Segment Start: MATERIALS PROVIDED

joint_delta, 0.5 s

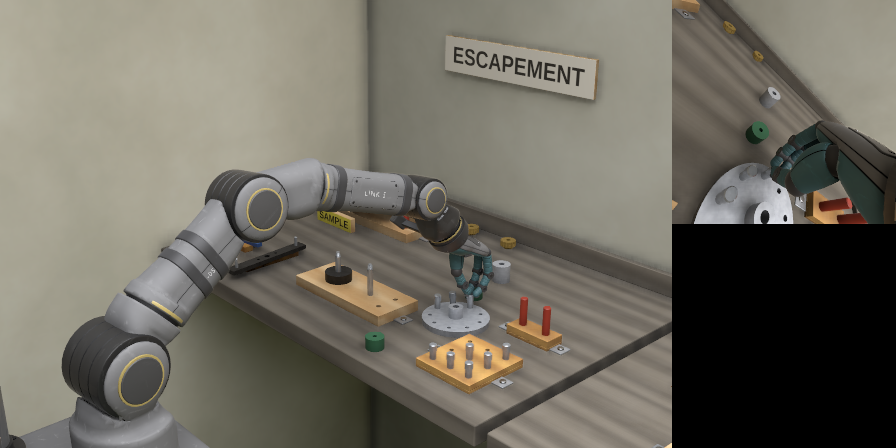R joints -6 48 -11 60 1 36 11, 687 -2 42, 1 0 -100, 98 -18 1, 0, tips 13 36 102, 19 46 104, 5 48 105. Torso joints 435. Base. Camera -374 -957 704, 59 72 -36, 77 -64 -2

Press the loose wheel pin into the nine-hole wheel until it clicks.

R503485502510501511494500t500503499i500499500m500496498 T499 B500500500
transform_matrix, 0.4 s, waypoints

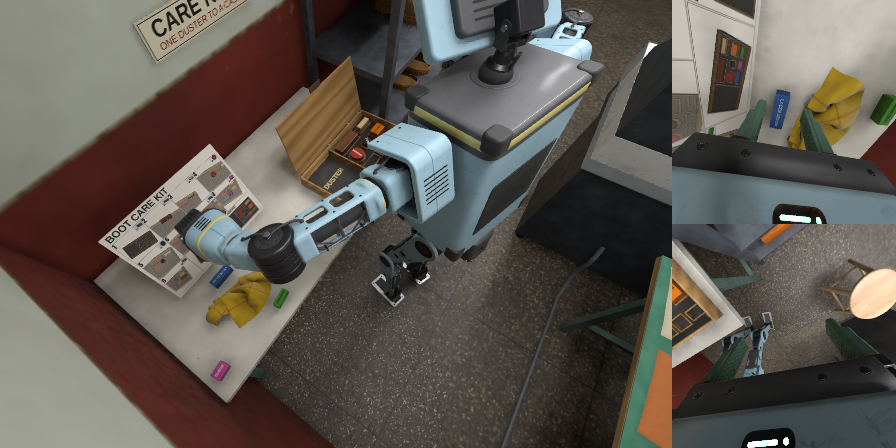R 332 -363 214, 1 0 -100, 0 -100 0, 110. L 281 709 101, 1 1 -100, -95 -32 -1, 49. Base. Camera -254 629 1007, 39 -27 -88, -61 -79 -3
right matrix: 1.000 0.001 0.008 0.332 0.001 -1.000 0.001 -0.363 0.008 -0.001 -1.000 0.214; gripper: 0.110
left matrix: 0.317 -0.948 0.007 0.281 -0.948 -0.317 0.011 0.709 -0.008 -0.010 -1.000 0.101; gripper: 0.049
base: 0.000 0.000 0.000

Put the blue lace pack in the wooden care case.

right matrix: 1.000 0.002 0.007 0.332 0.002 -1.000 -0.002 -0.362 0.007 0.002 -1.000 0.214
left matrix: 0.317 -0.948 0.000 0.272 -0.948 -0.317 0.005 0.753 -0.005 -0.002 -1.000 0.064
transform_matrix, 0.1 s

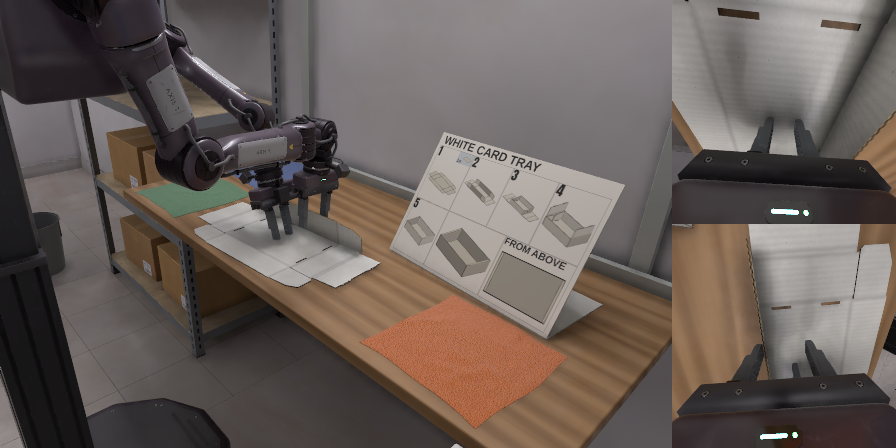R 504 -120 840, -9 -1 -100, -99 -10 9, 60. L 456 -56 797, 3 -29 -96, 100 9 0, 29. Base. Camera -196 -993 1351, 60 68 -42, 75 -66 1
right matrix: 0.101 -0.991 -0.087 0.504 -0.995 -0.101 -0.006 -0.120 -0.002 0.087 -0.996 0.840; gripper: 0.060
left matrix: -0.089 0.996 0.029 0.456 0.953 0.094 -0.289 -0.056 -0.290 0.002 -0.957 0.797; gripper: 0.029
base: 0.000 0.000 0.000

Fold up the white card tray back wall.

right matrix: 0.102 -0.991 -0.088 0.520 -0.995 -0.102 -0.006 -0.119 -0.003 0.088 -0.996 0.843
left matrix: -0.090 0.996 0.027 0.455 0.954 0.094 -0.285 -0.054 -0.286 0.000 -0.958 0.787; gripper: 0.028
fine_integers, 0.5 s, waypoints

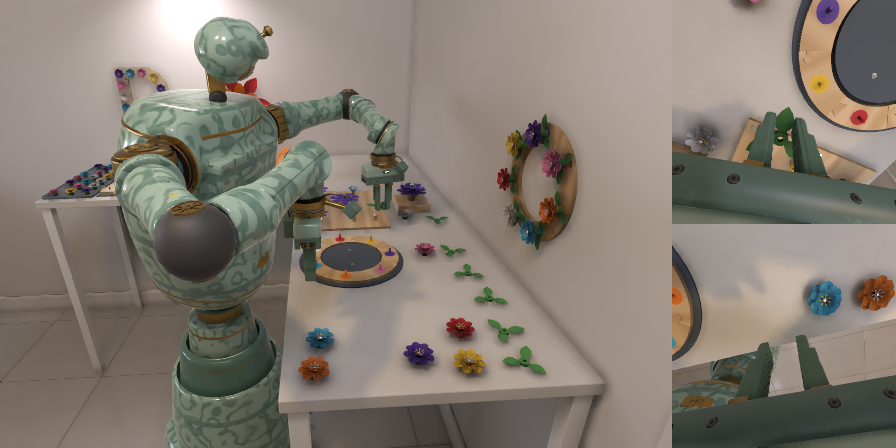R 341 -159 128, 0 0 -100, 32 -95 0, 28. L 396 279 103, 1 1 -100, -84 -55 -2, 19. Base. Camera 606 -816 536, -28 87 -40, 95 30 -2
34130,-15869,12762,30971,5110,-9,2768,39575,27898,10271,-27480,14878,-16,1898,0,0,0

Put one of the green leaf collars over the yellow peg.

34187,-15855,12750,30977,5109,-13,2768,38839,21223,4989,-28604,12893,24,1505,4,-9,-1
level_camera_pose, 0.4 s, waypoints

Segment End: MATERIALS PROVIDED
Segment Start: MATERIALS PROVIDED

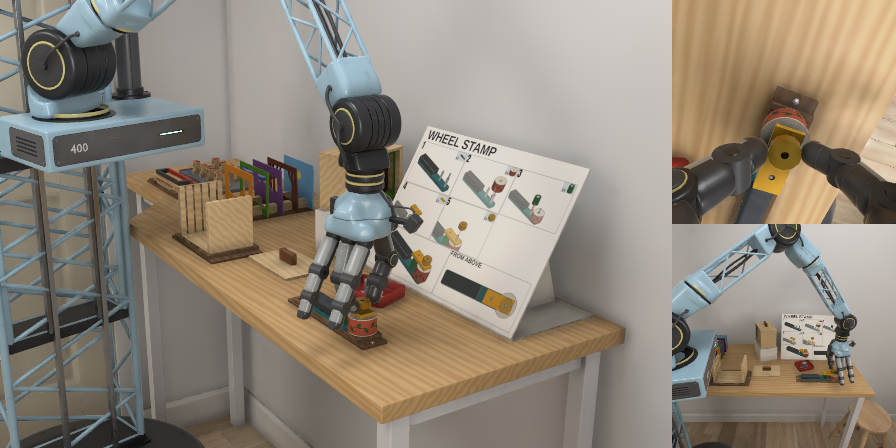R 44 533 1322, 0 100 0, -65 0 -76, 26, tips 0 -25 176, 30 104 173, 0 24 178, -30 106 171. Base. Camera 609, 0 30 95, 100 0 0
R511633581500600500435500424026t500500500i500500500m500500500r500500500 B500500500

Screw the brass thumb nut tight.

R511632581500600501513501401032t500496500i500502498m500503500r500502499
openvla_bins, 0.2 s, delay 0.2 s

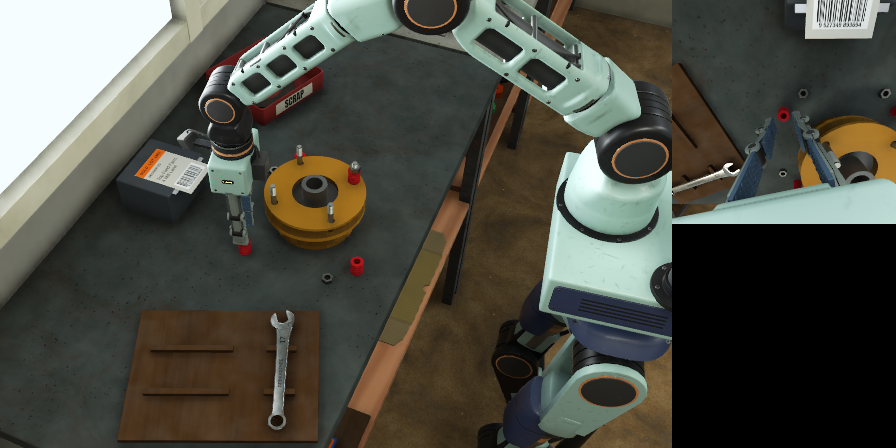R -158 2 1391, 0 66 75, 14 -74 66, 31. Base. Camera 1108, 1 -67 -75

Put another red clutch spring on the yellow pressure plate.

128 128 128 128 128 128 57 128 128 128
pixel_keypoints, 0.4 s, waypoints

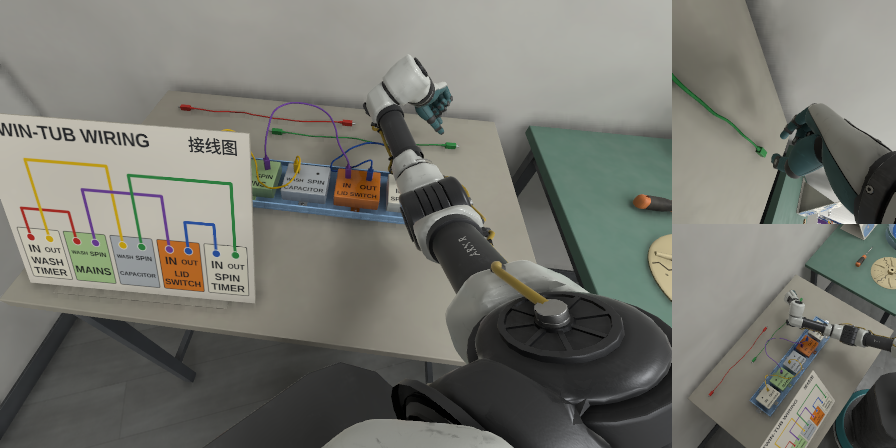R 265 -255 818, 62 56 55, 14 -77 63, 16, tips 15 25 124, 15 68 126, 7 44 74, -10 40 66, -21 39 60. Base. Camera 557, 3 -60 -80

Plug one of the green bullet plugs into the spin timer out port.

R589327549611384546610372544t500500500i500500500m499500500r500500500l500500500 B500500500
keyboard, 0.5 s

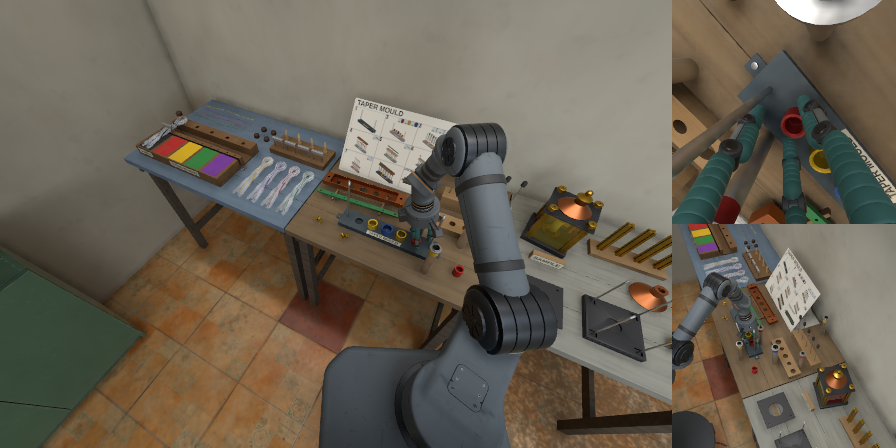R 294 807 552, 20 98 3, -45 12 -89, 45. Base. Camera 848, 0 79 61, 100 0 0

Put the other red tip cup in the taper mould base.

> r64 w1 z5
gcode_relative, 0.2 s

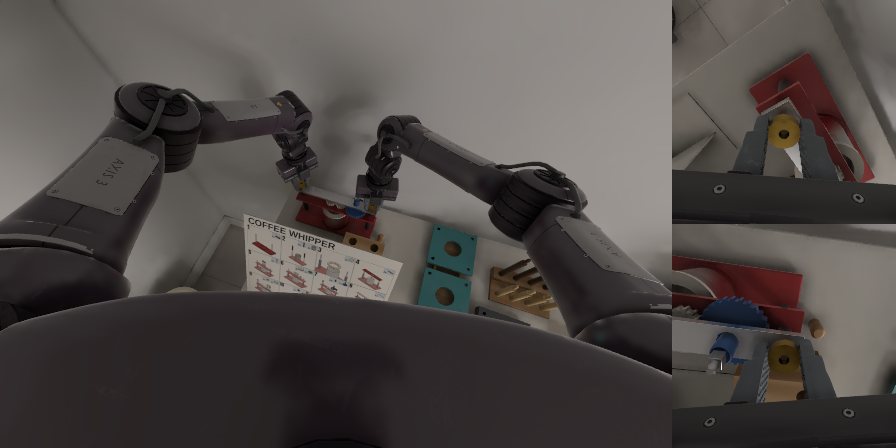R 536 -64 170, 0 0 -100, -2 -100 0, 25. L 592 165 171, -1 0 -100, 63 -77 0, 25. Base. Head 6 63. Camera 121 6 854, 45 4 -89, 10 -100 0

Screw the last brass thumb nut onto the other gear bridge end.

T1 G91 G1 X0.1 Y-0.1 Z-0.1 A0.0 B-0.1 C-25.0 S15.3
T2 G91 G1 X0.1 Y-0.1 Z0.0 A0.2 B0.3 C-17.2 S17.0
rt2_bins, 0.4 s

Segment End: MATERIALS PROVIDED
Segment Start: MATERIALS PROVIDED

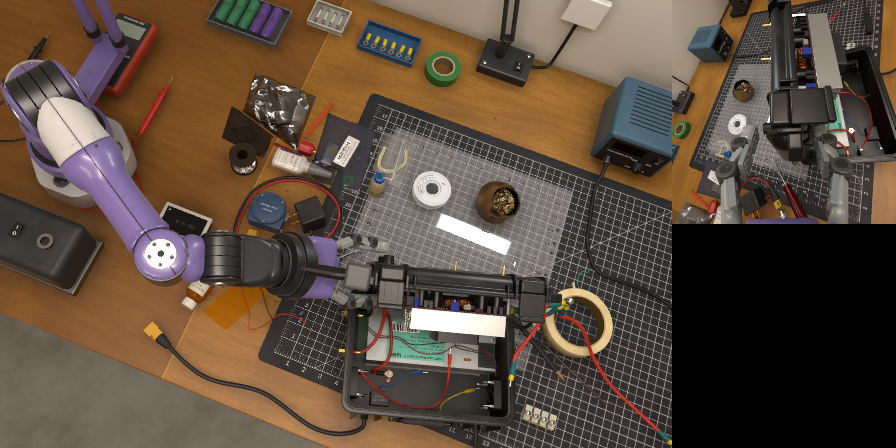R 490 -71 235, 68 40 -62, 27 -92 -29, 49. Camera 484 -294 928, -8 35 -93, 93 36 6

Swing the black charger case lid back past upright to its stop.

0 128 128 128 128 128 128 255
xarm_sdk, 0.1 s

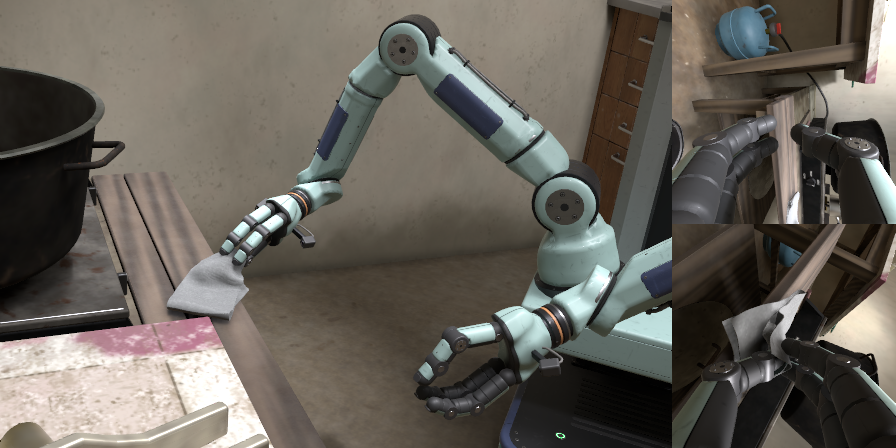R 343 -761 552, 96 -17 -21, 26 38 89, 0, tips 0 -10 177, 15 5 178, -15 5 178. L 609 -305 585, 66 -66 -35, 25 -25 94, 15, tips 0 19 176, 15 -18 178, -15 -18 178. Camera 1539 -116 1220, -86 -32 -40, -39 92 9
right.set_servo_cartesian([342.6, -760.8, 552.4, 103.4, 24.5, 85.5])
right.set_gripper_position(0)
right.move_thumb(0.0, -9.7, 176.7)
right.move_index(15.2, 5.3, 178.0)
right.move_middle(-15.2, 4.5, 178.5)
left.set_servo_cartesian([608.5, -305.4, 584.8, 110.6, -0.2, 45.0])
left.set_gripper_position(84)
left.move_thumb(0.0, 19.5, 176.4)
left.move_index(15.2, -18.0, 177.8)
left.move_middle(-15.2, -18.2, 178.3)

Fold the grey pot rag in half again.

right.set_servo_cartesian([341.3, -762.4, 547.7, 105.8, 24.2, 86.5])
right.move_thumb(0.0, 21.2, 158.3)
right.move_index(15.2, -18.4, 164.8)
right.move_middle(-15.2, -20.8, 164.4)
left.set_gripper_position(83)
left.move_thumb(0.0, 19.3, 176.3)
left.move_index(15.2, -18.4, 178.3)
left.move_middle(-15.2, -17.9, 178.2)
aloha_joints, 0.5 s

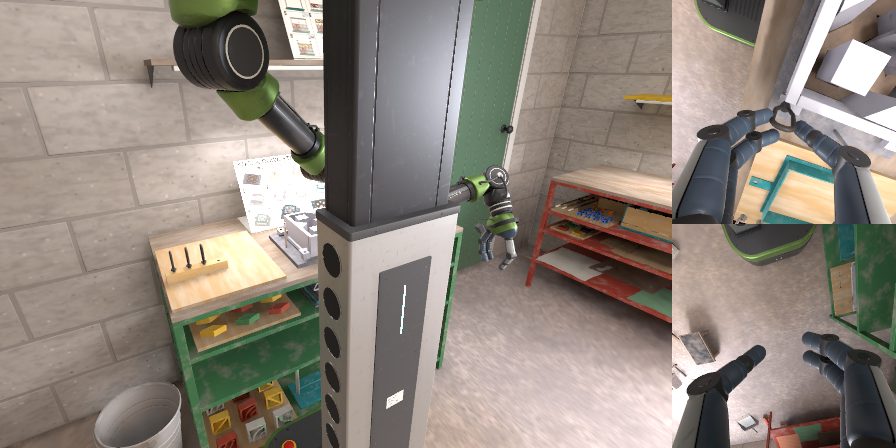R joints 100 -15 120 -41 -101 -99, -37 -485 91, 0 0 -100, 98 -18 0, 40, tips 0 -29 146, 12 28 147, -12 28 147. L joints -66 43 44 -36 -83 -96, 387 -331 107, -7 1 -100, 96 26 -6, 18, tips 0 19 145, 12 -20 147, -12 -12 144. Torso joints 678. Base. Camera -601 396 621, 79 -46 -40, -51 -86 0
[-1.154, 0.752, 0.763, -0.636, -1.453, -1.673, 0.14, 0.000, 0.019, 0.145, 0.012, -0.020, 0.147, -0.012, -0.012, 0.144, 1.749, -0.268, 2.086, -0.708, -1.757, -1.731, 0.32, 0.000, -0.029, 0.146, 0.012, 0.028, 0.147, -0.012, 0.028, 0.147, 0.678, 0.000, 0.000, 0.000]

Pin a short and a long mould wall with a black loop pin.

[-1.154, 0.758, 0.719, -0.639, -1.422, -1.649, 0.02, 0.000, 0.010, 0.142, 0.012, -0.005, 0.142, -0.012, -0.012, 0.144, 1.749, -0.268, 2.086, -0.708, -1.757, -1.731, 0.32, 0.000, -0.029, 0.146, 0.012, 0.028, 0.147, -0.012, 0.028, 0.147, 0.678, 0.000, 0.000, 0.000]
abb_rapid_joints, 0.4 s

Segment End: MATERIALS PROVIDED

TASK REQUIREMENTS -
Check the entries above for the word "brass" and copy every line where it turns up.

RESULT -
Screw the brass thumb nut tight.
Screw the last brass thumb nut onto the other gear bridge end.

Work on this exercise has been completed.